I just wrote a post about this same thing! I teach 5th grade and the testing is ridiculous! “Diary of a Public School Teacher:Standardized Testing Stole Our Day!” http://oldschoolteach.blogspot.com/2012/09/standardized-testing-stole-our-day.html
Thanks Oldschoolteach, I read your post and just shook my head; (wish I could see how those stories came out). Yesterday two of my students were squabbling over who was smarter and one said, “Well, what did you get on the CMT’s?” I intervened with a comment to the effect that test scores don’t define who you are or even tell how “smart” you are. Your post and several other contributors to this blog have noted the detrimental effect on student’s motivation and attitude that results from too much testing. Are we destroying children’s love of learning by excessive testing?
The bottom line should be that those who implement these ideas should be responsible. (e.g., If they want data, then hire their own assessors.) Instead they come up with cliches like “Data driven instruction. Data drives instruction.” Well, they ought to know that data drives everyone nuts–just a bumper sticker idea.
I just learned that the kindergarten schedule of assessments in Chicago includes fourteen (14) different sessions of testing. My kindergartener, in a neighborhood school, has a kindergarten class of 31. A whole section of those tests are one-on-one with the teacher, which is all well and good until you realize that ten-minute sessions six times a year for 31 kids means a loss of six entire teaching days of real instruction. And that doesn’t include the other 8 sessions of testing.

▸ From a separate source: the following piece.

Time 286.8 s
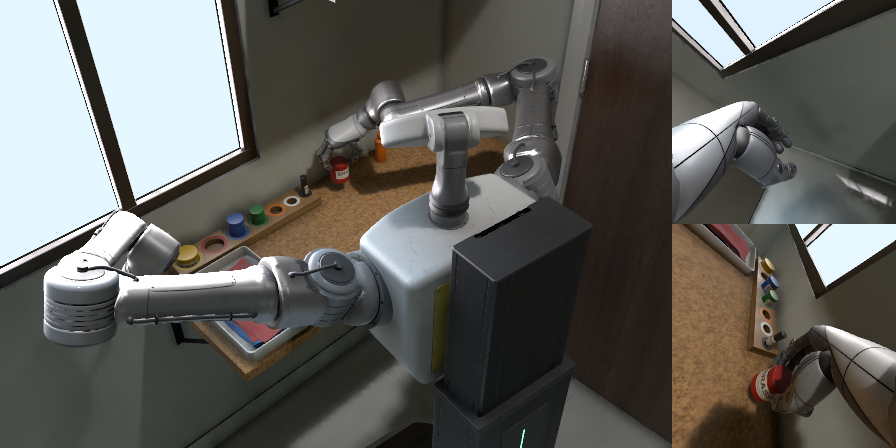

I find this obsession with standardized tests heartbreaking, frustrating and so much else. Five-year-olds deserve so much more than this. It’s a critical time for their creative development, their physical development (gym once a week if they are lucky in Chicago), their curiosity and social development. How can any of that flourish in such circumstances?
None of this would be tolerated in the school of the children our our mayor and school board members, which just shows how disconnected the political class and their billionaire backers are from the real schools they attack and demonize every day.
Hooray for our teachers in Chicago, who heroically fought that agenda, and are showing the way forward for all of us to fight against the corporate takeover of our schools.